Hace poco un amigo me llamó desde su móvil y desde su barco. Uno tiene amigos con estas cosas como otros tienen un tío en América o Alcalá y España un presidente de Gobierno, de esos que ni es amigo, ni es tío ni es «ná». Y no es porque mi amigo no sea un buen amigo en tierra sino porque en esas tesituras marinas a mí no me encuentra ni de lejos por motivo de mi voluntaria, aireada y consciente alergia al mar y casi todo lo que le rodea, incluyendo el mar.

El caso es que en el transcurso de la marinera conversación su hijo, de corta edad, empezó a llorar, o se puso marinero que es lo mismo, porque se había retorcido un dedo con? pongamos que con la cornamusa que es un término de lo más pijo. Por el tono del llanto del chaval, más bien un politono, intuí que se había amargado como el culo de un pepino de los de antes. Inmediatamente su padre, mi navegante amigo, el barquero de Sevilla, el lobo de mar -qué buen turrón marinero- cual Jasón paterno en busca del vellocino filial terció en la conducta del niño echando mano de conjuro basado en la psicología folklórica al grito de ¡susto!, ¡susto!, ¡daño no!, ¡susto! Y el niño calló inmediatamente y siguió metiendo el dedo, estoy seguro, en cualquier otra parte. Como si lo hubiese visto.

Y se me ocurrió que esto del cambio personal influido por el contexto puede ser una buena teoría para explicar la deriva de Rajoy antes y después de pernoctar con Bárcenas al igual que le pasó a Robinson Crusoe antes y después de convivir con Viernes o al hijo de mi amigo antes y después de oír el aquelarre de su padre. Seguramente sí aunque está claro que de estos tres casos el más televisivo es el del náufrago perdido y amarrado a su amigo, donde la relación establecida, fructífera y positiva, solo fue interrumpida cuando el agua ya llegaba al cuello de nuestro presidente y a los genitales de sus correligionarios mientras su examigo/tesorero, por el que un día puso la mano en el fuego, ingresaba en la cárcel. Quiero decir que, al igual que Robinson en lo personal, Rajoy siempre tuvo unos rasgos políticos concretos, y una mano quemada, que solo se manifestaron o intensificaron tras el cambio de circunstancias a raíz de su siniestro total con Bárcenas. Sin embargo, esos rasgos atribuidos a nuestro presidente puede que no fueran concluyentes y don Mariano, desde que respira en ese entorno hostil y tóxico, intenta demostrarnos mediante comparecencia real y parlamentaria, su buenismo y que su conducta ha ido modificándose por el bien de los españoles.

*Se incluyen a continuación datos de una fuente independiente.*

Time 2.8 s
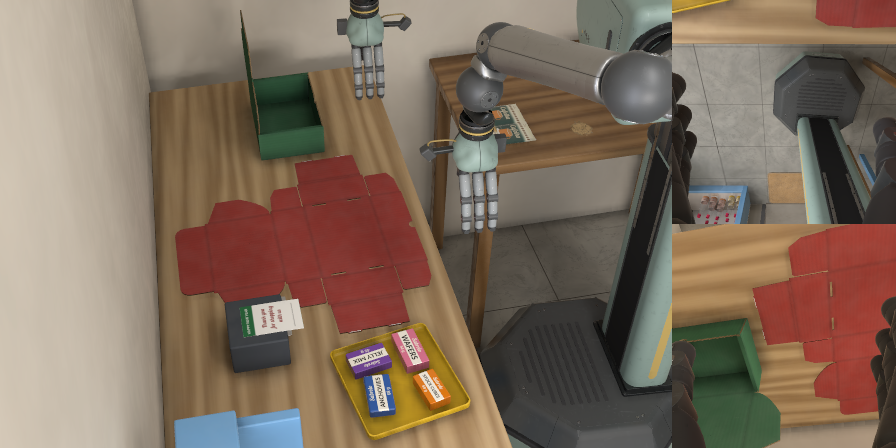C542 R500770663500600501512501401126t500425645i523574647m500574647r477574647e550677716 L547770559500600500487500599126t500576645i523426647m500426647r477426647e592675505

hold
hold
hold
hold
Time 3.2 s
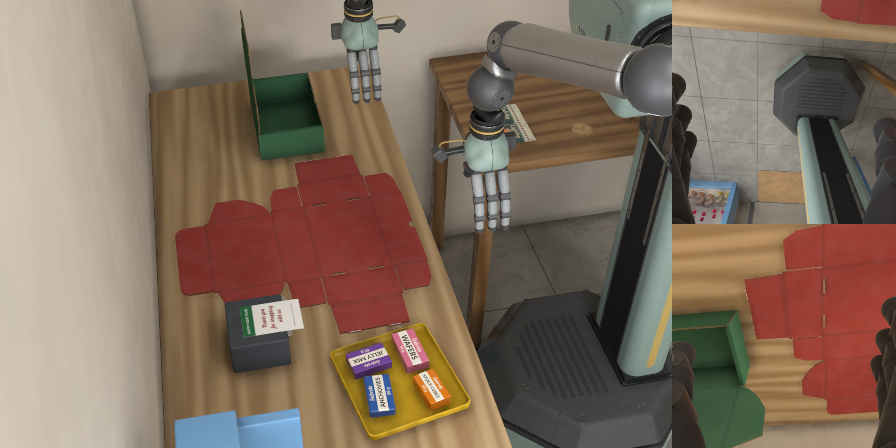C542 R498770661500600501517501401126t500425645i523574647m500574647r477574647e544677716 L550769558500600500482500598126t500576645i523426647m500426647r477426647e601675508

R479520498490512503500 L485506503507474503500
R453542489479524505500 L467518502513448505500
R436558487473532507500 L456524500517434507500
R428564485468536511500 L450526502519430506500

No como aquel representante ciudadano coherente que entiende que la política es un proceso y no un estado permanente sino más bien al entender, personal o influenciado por los hechos, que la verdad solo la puede asumir y tolerar si la descubre él solito por encima de esa certeza personal encerrada en sobres que nada tiene que ver con la realidad española. Pero, ¿ha cambiado Rajoy? No me lo creo pues la cabra reincidente siempre tira «pal» monte.

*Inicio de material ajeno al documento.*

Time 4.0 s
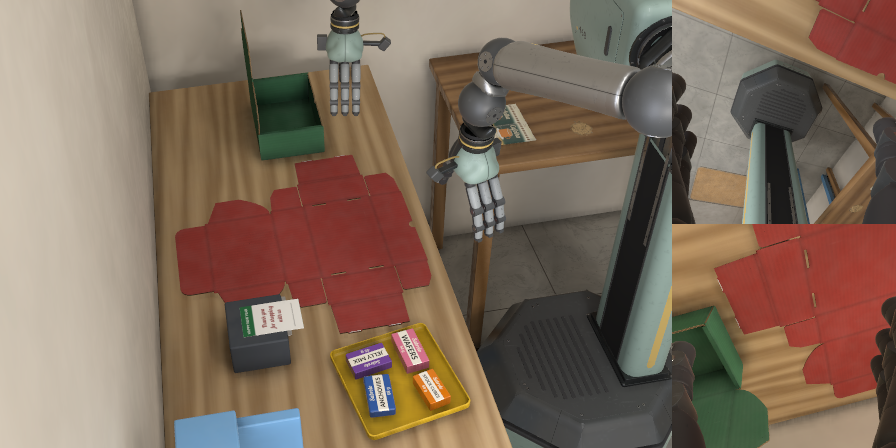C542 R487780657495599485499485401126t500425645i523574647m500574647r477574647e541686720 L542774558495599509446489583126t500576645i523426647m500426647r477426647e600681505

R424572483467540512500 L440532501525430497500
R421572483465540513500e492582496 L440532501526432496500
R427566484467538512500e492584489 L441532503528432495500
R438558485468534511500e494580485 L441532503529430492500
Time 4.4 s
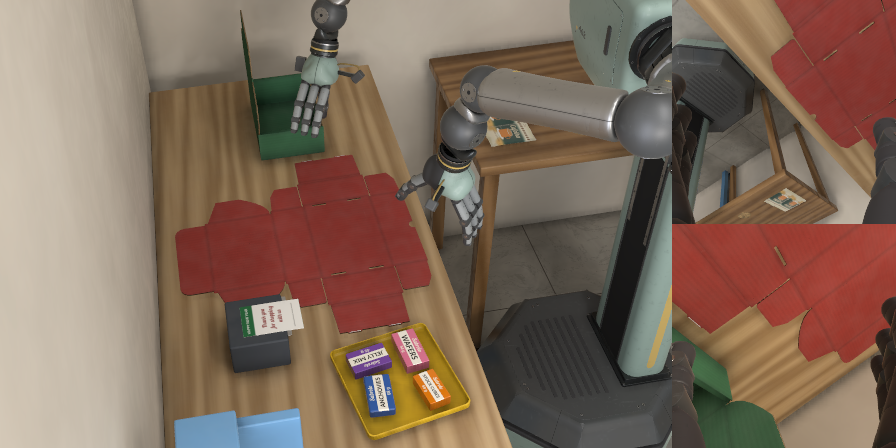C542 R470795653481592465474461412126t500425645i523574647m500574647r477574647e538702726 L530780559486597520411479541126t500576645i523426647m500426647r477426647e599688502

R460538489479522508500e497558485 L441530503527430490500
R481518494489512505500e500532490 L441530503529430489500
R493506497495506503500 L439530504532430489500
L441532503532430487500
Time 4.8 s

Rajoy intentará -arrieritos somos- en comparecencia ni plasmática ni ectoplásmica, comportarse ante los españoles como mi amigo ante su hijo: mientras los ciudadanos sentimos con extremado daño las consecuencias de su ideología y de sus políticas intentará, mediante su persistente psicología folklórica, demostrarnos que el presente sigue siendo un susto momentáneo de herencia socialista. Igualmente aireará que está «trabajando en ello» para que el futuro no sea igual. Y que Bárcenas ha infligido un daño irreparable a su persona y a su partido mientras muestra todas las características de su «yo político ideal» sacrificado en la pira de la maledicencia y que está exhausto de trabajar para satisfacer todas las exigencias de ese clamor popular que le recuerda todos sus «deberías». Al tiempo intentará ocultar su «yo político real» fracasado, plasmático, cínico, fantasmal y abochornado mientras su partido, convertido en un psiquiátrico, intenta distinguir al loco del cuerdo sin que por el momento lo haya conseguido.

La cuestión que toca a muchos españoles no es ya dilucidar, otra vez, si una rata que ha visitado nuestro saco de grano volverá a hacerlo o no, sino explicar por qué ya no les amargan los pepinos mientras les están dando, políticamente, por donde antes lo hacían. Y sin saber explicar si el acto en sí les produce susto cuando en realidad es daño. Inmenso daño. Como el que se retuerce, querido y marinero amigo, el dedo con la cornamusa.